(Difference in the delivery mechanism of free curcumin and nanocurcumin (Source))
First time Wahlstrom and Blennow in 1978 reported that after oral administration of 1 g/kg of curcumin in Sprague-Dawley rats, negligible amounts of curcumin in blood plasma of rats was observed which could be due to its poor absorption from the gut. Later several studies conducted on bioavailability of curcumin found that certain amount of curcumin are bioavailable in the serum of animals. In a study, when curcumin was given orally at a dose of 2 g/kg to rats, a maximum serum concentration of 1.35±0.23 µg/mL was observed at 0.83 hours, whereas in humans the same dose of curcumin resulted in either undetectable or extremely low (0.006±0.005 µg/mL) serum levels after 1 hour [1].
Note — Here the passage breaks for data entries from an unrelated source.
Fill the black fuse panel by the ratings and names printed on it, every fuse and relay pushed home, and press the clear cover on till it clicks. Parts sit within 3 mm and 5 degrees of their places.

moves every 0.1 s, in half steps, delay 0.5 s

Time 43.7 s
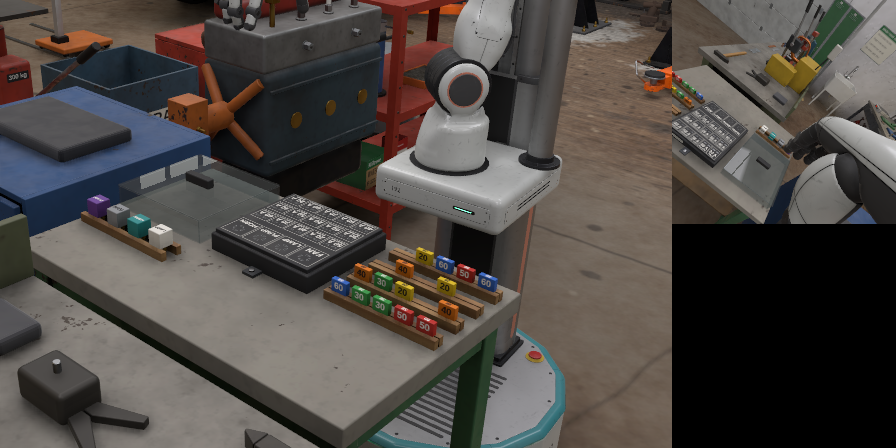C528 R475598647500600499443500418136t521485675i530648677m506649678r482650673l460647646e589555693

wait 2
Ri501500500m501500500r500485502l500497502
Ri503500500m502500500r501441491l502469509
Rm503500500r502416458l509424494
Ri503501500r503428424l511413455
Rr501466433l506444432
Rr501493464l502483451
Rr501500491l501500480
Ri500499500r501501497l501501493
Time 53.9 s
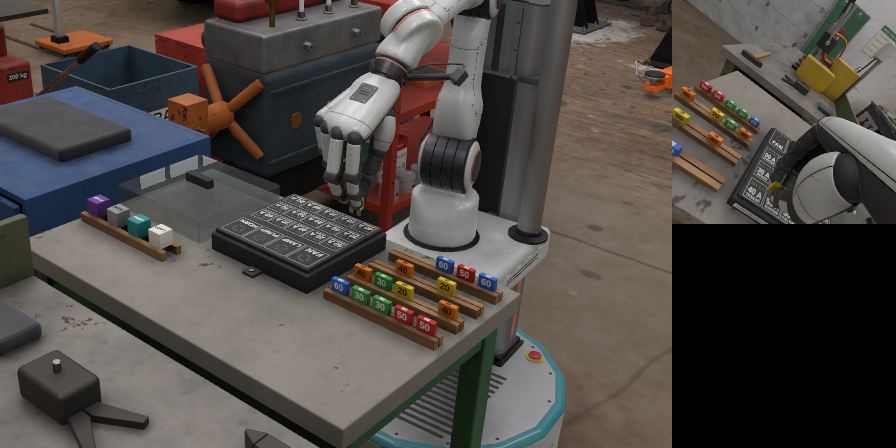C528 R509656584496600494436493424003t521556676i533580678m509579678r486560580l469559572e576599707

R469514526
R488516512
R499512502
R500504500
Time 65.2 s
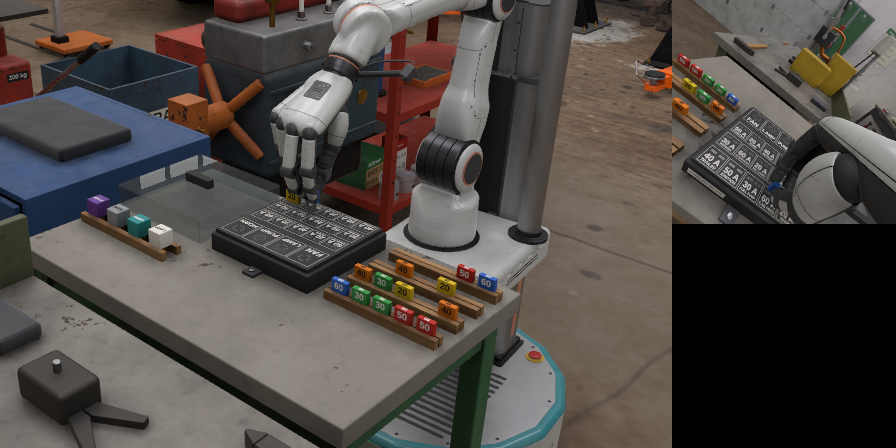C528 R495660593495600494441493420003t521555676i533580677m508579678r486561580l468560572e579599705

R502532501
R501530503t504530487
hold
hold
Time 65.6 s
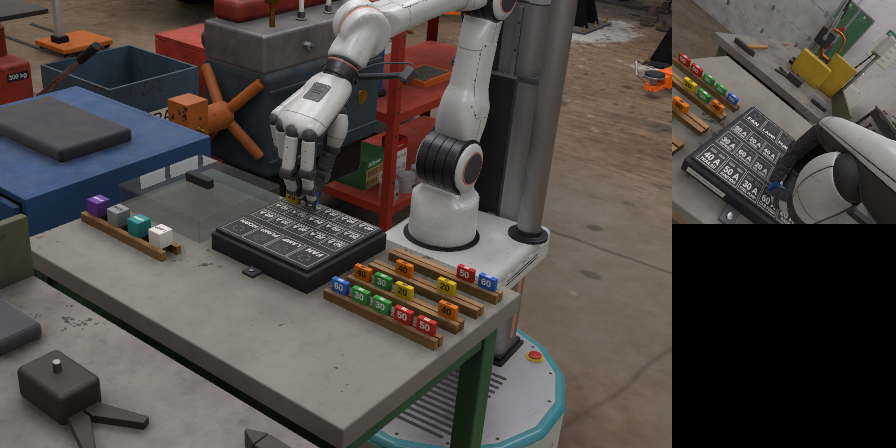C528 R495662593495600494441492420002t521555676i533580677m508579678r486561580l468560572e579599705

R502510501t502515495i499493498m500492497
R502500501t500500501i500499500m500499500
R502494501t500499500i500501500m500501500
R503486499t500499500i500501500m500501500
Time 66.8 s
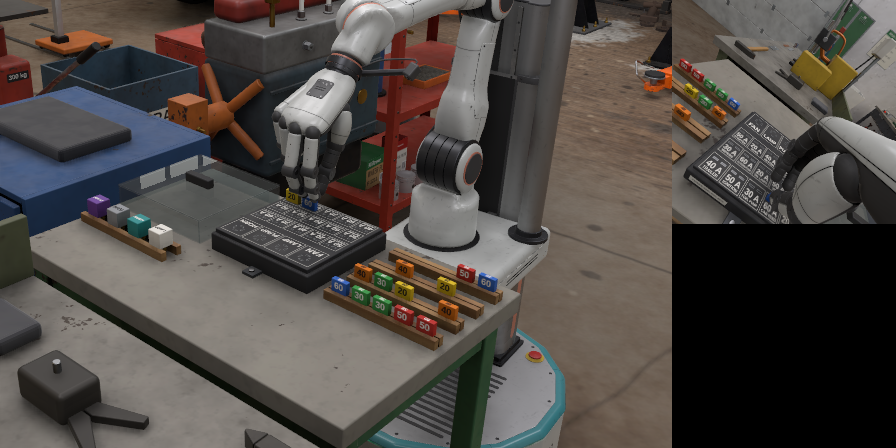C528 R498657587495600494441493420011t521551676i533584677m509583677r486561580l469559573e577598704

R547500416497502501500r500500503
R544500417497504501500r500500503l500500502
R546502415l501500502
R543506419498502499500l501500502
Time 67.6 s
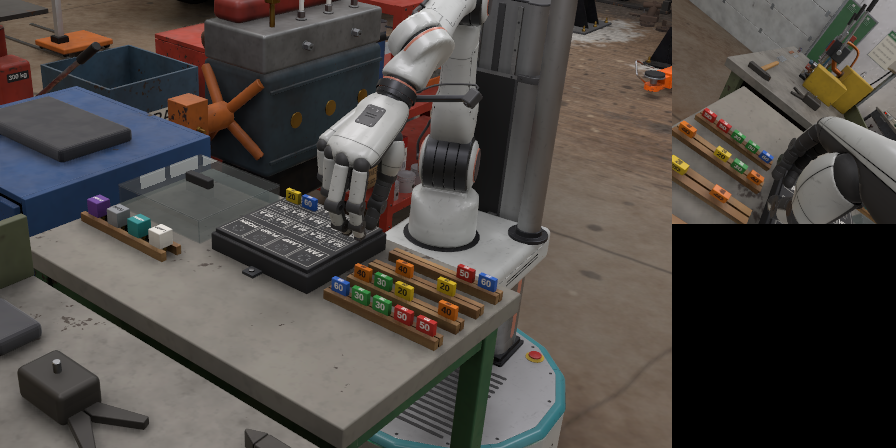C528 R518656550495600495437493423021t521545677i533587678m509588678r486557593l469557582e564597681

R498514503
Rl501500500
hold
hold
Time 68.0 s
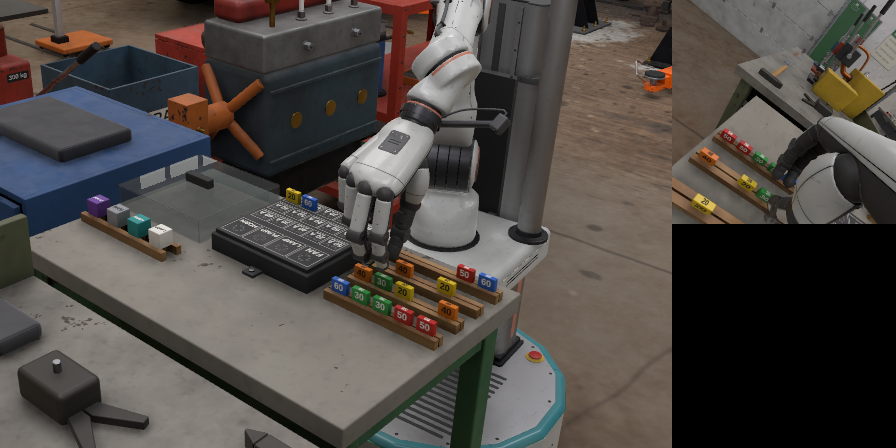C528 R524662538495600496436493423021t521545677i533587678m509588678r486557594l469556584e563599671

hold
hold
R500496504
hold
For lipophilic drugs like curcumin, despite their biocompatibility, uptake and retention when administered in-vitro or in-vivo severely impacted their potential. It was identified that curcumin was readily metabolized extensively by the liver and plasma and is reduced or functionalized to tetrahydrocurcumin or hexahydrocurcumin in rats. Curcumin is broken down into its water-soluble metabolites and excreted out of the system through urine. Furthermore, extensive investigation of the pharmacokinetic properties using mouse models were conducted wherein, an hour post administration, the highest accumulation of curcumin was identified in the serum and intestine while trace amounts were detected in the liver, spleen, kidney, and brain respectively [2].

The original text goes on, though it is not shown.